Abstract
Introduction
Mice models of Wfs1 deficiency allow to study the mechanisms of human Wolfram syndrome. Our aim was to assess the changes in mitochondrial proteins and function in muscles of wfs1‐deficient mice.
Materials and methods
Samples of heart, m. soleus and m. rectus femoris of wfs1‐deficient and wild‐type mice. LFQ intensity of proteins was evaluated by nano‐LC‐MS/MS analysis of muscle homogenates, mRNA levels of uncoupler proteins, UCP2 and UCP3, by real‐time PCR method, and citrate synthase activity was determined spectrophotometrically. Mitochondrial function was assayed by high‐resolution oxygraphy of permeabilized muscle fibres.
Results
Compared with controls, there was no change in proton leak and citrate synthase activity in the wfs1‐deficient heart and m. soleus, but in m. rectus femoris 16.1‐fold (P<0.002) and 1.46‐fold (P<0.05) increases were found respectively. However, oxidative phosphorylation did not change in any muscle group.
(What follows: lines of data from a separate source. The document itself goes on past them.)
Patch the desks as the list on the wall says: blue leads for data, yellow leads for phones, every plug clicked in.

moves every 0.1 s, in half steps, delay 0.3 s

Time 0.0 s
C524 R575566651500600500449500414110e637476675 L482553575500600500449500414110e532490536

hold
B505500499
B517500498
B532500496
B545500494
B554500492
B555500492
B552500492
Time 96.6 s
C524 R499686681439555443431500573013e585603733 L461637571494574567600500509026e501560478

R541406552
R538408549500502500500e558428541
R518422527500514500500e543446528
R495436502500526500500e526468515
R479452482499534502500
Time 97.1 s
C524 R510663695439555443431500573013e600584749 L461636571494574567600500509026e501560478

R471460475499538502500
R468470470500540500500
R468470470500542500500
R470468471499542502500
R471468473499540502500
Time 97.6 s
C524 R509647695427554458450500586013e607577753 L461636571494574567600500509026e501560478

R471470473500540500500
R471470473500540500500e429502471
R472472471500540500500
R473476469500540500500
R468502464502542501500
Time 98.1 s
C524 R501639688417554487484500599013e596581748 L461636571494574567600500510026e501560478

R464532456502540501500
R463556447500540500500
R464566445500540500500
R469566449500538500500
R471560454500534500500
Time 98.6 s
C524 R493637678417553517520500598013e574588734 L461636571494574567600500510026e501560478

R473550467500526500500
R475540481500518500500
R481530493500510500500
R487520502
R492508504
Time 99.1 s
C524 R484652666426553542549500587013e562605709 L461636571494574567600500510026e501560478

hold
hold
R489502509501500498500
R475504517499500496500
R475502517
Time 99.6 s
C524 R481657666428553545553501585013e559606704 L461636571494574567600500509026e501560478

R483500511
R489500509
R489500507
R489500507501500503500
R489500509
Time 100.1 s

UCP2 mRNA level was in wfs1‐deficient m. rectus femoris 2.6 times (P<0.05) higher than in wild‐type muscle. UCP3 expression was one order of magnitude lesser than UCP2 and did not differ in muscle groups. The amounts of mitochondrial pyruvate dehydrogenase E1 component subunit alpha and mitochondrial succinate dehydrogenase iron sulphur subunit were in m. rectus femoris, compared with the wild type, respectively, 1.69 (P<0.005) and 2.08 times (P<0.0002) larger.
Conclusion
Wfs1‐deficient mice are characterized by a larger amount and activity of mitochondrial proteins in m. rectus femoris; the proton leak in this muscle was increased probably due to a larger amount of UCP2.